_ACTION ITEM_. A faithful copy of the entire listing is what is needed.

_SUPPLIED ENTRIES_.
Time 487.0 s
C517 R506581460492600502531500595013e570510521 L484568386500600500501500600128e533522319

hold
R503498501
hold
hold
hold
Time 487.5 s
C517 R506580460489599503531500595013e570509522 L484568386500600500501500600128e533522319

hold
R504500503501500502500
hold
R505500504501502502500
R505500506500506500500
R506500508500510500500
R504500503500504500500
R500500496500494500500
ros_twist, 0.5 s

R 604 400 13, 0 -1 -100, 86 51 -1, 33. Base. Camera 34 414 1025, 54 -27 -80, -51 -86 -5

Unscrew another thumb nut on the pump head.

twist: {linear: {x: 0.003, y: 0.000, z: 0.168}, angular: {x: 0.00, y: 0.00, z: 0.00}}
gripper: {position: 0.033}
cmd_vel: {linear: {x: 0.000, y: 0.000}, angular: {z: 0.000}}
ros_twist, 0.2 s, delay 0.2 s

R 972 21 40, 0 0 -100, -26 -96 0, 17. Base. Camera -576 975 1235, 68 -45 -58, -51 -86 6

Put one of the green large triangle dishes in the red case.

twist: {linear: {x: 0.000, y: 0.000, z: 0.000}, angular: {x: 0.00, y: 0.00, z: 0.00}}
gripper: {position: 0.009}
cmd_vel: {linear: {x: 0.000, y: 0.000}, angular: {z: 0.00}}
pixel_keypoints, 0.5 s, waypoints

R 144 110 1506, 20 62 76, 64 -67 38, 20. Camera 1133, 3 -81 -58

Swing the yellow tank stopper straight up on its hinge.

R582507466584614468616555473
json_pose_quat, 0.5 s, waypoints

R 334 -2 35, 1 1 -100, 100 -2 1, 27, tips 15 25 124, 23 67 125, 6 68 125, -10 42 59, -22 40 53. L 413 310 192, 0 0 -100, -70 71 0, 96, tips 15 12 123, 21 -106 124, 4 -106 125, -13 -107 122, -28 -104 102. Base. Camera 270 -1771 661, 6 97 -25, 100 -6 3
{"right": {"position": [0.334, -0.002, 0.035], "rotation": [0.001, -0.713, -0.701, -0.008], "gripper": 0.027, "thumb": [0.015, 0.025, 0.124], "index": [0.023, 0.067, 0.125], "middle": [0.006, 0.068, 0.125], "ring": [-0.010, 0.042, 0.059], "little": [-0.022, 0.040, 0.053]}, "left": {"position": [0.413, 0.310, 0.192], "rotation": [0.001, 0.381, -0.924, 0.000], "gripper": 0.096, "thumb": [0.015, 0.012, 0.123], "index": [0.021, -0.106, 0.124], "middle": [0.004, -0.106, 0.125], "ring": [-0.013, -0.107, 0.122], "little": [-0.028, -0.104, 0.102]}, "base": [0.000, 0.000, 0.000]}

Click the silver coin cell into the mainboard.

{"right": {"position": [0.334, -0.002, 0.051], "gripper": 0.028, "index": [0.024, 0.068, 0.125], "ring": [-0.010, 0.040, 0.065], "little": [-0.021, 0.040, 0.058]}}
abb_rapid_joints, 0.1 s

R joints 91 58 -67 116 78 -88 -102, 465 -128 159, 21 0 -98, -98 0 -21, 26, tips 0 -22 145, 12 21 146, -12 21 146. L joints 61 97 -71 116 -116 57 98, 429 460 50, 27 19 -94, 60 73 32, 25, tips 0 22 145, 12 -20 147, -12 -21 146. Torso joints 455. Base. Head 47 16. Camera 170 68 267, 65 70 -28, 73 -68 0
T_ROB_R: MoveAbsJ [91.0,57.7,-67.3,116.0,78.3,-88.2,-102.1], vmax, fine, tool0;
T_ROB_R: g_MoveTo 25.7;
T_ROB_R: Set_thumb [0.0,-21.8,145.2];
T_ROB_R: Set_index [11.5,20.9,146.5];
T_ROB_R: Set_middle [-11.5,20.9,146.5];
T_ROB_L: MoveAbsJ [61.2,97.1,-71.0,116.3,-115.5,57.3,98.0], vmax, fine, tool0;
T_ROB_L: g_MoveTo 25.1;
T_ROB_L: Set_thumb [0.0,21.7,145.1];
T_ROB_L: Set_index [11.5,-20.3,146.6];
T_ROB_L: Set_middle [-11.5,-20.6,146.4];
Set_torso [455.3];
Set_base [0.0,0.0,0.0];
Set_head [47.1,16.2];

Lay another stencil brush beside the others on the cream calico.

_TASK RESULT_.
Time 487.0 s
C517 R506581460492600502531500595013e570510521 L484568386500600500501500600128e533522319

hold
R503498501
hold
hold
hold
Time 487.5 s
C517 R506580460489599503531500595013e570509522 L484568386500600500501500600128e533522319

hold
R504500503501500502500
hold
R505500504501502502500
R505500506500506500500
R506500508500510500500
R504500503500504500500
R500500496500494500500
ros_twist, 0.5 s

R 604 400 13, 0 -1 -100, 86 51 -1, 33. Base. Camera 34 414 1025, 54 -27 -80, -51 -86 -5

Unscrew another thumb nut on the pump head.

twist: {linear: {x: 0.003, y: 0.000, z: 0.168}, angular: {x: 0.00, y: 0.00, z: 0.00}}
gripper: {position: 0.033}
cmd_vel: {linear: {x: 0.000, y: 0.000}, angular: {z: 0.000}}
ros_twist, 0.2 s, delay 0.2 s

R 972 21 40, 0 0 -100, -26 -96 0, 17. Base. Camera -576 975 1235, 68 -45 -58, -51 -86 6

Put one of the green large triangle dishes in the red case.

twist: {linear: {x: 0.000, y: 0.000, z: 0.000}, angular: {x: 0.00, y: 0.00, z: 0.00}}
gripper: {position: 0.009}
cmd_vel: {linear: {x: 0.000, y: 0.000}, angular: {z: 0.00}}
pixel_keypoints, 0.5 s, waypoints

R 144 110 1506, 20 62 76, 64 -67 38, 20. Camera 1133, 3 -81 -58

Swing the yellow tank stopper straight up on its hinge.

R582507466584614468616555473
json_pose_quat, 0.5 s, waypoints

R 334 -2 35, 1 1 -100, 100 -2 1, 27, tips 15 25 124, 23 67 125, 6 68 125, -10 42 59, -22 40 53. L 413 310 192, 0 0 -100, -70 71 0, 96, tips 15 12 123, 21 -106 124, 4 -106 125, -13 -107 122, -28 -104 102. Base. Camera 270 -1771 661, 6 97 -25, 100 -6 3
{"right": {"position": [0.334, -0.002, 0.035], "rotation": [0.001, -0.713, -0.701, -0.008], "gripper": 0.027, "thumb": [0.015, 0.025, 0.124], "index": [0.023, 0.067, 0.125], "middle": [0.006, 0.068, 0.125], "ring": [-0.010, 0.042, 0.059], "little": [-0.022, 0.040, 0.053]}, "left": {"position": [0.413, 0.310, 0.192], "rotation": [0.001, 0.381, -0.924, 0.000], "gripper": 0.096, "thumb": [0.015, 0.012, 0.123], "index": [0.021, -0.106, 0.124], "middle": [0.004, -0.106, 0.125], "ring": [-0.013, -0.107, 0.122], "little": [-0.028, -0.104, 0.102]}, "base": [0.000, 0.000, 0.000]}

Click the silver coin cell into the mainboard.

{"right": {"position": [0.334, -0.002, 0.051], "gripper": 0.028, "index": [0.024, 0.068, 0.125], "ring": [-0.010, 0.040, 0.065], "little": [-0.021, 0.040, 0.058]}}
abb_rapid_joints, 0.1 s

R joints 91 58 -67 116 78 -88 -102, 465 -128 159, 21 0 -98, -98 0 -21, 26, tips 0 -22 145, 12 21 146, -12 21 146. L joints 61 97 -71 116 -116 57 98, 429 460 50, 27 19 -94, 60 73 32, 25, tips 0 22 145, 12 -20 147, -12 -21 146. Torso joints 455. Base. Head 47 16. Camera 170 68 267, 65 70 -28, 73 -68 0
T_ROB_R: MoveAbsJ [91.0,57.7,-67.3,116.0,78.3,-88.2,-102.1], vmax, fine, tool0;
T_ROB_R: g_MoveTo 25.7;
T_ROB_R: Set_thumb [0.0,-21.8,145.2];
T_ROB_R: Set_index [11.5,20.9,146.5];
T_ROB_R: Set_middle [-11.5,20.9,146.5];
T_ROB_L: MoveAbsJ [61.2,97.1,-71.0,116.3,-115.5,57.3,98.0], vmax, fine, tool0;
T_ROB_L: g_MoveTo 25.1;
T_ROB_L: Set_thumb [0.0,21.7,145.1];
T_ROB_L: Set_index [11.5,-20.3,146.6];
T_ROB_L: Set_middle [-11.5,-20.6,146.4];
Set_torso [455.3];
Set_base [0.0,0.0,0.0];
Set_head [47.1,16.2];

Lay another stencil brush beside the others on the cream calico.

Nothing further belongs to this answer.